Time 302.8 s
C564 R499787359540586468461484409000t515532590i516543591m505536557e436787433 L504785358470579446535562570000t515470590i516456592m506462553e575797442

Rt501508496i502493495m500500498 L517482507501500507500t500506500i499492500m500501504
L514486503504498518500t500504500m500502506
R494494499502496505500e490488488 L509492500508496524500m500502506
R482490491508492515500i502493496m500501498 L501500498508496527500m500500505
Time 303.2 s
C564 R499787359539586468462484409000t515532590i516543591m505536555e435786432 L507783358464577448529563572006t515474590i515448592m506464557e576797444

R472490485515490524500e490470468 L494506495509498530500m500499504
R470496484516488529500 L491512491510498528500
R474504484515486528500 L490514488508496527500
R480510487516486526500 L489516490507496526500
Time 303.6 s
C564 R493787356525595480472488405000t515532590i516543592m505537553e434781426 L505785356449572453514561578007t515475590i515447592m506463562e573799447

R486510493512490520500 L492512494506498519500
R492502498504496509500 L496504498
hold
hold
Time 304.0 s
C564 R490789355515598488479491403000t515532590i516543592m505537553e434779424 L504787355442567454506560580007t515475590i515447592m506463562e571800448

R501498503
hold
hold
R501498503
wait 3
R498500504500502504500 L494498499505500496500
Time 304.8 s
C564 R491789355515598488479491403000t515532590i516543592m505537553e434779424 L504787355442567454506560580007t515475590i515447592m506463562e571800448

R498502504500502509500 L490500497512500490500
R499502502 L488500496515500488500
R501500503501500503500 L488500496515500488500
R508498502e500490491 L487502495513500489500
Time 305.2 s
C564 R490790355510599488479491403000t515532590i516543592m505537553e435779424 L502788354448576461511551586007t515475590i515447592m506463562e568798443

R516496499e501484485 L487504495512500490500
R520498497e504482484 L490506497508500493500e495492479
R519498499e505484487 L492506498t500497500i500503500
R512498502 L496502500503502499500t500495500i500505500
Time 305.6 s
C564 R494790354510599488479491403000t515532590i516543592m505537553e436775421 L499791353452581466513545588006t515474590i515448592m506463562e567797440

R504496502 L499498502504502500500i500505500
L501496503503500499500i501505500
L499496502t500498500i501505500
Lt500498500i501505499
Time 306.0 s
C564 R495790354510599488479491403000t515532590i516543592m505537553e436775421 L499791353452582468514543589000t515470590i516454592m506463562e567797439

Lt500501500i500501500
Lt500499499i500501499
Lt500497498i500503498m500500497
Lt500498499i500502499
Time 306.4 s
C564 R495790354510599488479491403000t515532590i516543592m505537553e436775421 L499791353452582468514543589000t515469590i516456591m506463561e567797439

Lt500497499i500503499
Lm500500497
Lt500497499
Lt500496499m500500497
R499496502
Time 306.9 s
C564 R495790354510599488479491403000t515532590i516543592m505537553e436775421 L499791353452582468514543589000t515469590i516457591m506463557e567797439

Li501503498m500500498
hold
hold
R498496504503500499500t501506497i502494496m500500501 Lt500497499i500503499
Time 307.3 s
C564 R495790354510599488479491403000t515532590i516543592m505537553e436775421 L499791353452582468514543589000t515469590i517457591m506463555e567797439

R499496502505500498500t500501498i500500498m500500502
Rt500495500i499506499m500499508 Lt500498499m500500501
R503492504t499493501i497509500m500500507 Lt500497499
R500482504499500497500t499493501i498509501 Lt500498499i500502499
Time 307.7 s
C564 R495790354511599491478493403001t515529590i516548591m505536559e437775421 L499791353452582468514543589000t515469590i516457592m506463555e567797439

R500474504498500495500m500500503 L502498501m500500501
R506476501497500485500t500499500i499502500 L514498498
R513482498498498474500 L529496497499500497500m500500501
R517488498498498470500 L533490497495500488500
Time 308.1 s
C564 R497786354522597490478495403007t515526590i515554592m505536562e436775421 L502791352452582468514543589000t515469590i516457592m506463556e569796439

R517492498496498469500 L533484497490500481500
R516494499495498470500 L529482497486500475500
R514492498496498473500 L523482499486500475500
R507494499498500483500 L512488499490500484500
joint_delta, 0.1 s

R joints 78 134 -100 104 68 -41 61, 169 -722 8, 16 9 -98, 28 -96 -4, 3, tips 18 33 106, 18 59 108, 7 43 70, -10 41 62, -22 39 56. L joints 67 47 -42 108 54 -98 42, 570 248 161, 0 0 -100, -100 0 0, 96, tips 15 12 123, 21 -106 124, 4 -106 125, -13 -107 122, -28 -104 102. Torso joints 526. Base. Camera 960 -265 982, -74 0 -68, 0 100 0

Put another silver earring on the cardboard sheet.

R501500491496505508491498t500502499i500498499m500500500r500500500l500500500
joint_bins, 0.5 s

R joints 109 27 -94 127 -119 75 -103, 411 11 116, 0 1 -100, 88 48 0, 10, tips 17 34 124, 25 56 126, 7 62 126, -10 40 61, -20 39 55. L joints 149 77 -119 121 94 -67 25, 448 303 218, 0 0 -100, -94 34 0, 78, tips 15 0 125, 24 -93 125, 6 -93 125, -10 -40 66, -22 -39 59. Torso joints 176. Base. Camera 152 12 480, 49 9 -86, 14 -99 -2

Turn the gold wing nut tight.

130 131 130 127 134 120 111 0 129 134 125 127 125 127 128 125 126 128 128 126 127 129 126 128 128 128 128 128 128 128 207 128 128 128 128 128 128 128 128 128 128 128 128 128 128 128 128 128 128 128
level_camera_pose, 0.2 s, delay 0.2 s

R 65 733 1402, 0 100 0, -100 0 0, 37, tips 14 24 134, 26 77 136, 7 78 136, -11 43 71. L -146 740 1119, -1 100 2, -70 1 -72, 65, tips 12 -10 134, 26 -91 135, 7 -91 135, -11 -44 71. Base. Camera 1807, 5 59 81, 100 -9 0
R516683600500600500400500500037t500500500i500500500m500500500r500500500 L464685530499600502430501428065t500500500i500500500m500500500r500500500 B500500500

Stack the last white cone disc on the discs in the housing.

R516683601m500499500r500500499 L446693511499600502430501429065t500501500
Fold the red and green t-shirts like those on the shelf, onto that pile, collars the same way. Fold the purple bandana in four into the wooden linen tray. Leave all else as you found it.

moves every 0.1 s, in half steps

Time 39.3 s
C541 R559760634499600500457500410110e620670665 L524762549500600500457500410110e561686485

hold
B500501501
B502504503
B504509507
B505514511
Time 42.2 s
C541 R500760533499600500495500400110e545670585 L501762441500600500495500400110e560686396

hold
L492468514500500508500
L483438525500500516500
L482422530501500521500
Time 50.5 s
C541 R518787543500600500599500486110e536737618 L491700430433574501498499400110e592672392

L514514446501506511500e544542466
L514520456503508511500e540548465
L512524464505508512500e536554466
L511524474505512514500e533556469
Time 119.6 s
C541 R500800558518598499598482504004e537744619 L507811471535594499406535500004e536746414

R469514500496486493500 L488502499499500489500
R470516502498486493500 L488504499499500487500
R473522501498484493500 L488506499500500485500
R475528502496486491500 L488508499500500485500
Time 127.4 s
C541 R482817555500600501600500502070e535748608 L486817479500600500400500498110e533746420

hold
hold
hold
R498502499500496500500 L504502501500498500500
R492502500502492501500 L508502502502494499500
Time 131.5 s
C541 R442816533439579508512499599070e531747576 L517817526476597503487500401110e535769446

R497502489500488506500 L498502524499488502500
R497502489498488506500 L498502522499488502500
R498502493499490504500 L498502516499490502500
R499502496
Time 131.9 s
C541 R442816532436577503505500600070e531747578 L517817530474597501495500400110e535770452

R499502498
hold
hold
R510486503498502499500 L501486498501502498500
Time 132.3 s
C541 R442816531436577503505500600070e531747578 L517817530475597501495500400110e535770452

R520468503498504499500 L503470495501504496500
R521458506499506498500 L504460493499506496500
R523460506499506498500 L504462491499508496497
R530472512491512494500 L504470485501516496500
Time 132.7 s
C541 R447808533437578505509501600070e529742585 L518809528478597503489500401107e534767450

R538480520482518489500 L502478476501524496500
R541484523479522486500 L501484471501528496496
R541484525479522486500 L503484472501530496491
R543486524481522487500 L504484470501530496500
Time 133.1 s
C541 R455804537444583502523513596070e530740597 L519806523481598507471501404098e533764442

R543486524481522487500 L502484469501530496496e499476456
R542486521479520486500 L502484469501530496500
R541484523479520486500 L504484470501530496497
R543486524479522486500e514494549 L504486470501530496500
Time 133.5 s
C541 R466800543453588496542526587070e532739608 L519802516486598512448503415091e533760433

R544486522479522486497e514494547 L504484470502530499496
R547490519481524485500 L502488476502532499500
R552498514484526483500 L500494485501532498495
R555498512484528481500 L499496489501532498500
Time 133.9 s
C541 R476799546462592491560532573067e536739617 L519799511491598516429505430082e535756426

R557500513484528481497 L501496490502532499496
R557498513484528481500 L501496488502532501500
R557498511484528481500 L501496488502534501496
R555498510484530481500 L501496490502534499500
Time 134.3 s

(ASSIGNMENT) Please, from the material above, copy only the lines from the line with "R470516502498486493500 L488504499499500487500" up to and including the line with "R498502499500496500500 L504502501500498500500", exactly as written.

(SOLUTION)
R470516502498486493500 L488504499499500487500
R473522501498484493500 L488506499500500485500
R475528502496486491500 L488508499500500485500
Time 127.4 s
C541 R482817555500600501600500502070e535748608 L486817479500600500400500498110e533746420

hold
hold
hold
R498502499500496500500 L504502501500498500500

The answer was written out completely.